For Mrs. Fang, having a body also implies its finitude, a trajectory toward dying. For cinema, this creates a dilemma: Mrs. Fang’s body is already terminally ill at the beginning of the film, meaning that the precept of the mobility of bodies, which makes cinema possible in the first place, is no longer in effect. And so, instead, this body is captured through those around it; it functions as the gravitational center of an expanded family and the dealings of those involved with an imminent death and the still-existing relationship—or the body operates simply as a map of those relationships.
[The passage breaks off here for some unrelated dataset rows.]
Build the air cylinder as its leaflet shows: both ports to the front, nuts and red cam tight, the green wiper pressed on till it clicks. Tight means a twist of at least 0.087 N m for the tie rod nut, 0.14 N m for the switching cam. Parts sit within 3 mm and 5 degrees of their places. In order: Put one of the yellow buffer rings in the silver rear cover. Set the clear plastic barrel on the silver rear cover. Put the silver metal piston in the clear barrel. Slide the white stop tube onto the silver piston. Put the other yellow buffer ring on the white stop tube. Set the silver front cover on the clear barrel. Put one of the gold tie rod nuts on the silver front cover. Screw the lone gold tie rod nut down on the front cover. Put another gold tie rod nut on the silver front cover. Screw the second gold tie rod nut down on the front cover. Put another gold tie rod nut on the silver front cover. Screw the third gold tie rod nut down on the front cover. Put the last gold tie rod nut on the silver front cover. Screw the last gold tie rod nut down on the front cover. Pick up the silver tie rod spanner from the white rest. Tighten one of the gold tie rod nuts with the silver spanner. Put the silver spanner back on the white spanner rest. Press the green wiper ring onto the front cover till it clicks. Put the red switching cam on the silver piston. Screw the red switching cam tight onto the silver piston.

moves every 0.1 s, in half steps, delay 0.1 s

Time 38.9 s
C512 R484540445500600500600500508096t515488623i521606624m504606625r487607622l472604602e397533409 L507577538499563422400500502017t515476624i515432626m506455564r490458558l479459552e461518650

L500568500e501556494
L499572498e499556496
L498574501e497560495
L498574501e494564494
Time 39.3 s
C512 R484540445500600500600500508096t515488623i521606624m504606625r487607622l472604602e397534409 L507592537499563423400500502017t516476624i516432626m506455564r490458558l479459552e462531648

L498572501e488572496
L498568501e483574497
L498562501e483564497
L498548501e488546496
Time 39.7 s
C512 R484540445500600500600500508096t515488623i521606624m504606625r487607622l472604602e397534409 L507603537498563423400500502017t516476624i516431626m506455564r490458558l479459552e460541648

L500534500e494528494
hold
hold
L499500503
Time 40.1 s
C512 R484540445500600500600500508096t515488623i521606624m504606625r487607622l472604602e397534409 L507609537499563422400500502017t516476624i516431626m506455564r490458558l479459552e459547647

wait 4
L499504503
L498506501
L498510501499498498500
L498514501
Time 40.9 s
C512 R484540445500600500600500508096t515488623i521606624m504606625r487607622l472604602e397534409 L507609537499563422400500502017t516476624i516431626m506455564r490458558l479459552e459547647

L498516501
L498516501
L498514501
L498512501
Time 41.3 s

At the same time, proceeding from this center, the film can reflect upon itself—on its tendency towards finitude—in a circular, outward motion that is nevertheless directed inward: The electric shocks issuing from the poles used by the fishermen whom we follow again and again in the course of Mrs. Fang end the life of the river fish; the fishermen use the fish’s conjunction with water as a medium for their killing. In a village whose economy is based on fishing, the bodies of course need the fish to stay alive. And Wang Bing needs the image of killing fish not only to record the bodies’ entanglement with the river by way of the fish, but because the image—or its electrical agitation—is like a substitute for the absence of vital motion in Mrs. Fang’s body. Accordingly, the electric shocks allow us to look into Mrs. Fang’s empty eyes for a little longer without getting bored; the blank stare can slide past the camera a little longer.
This staring past the viewer while he or she looks into these eyes is significant. Not only because it is exemplary of Wang Bing’s larger project. A project that reflects on what it means to be visible or to disappear.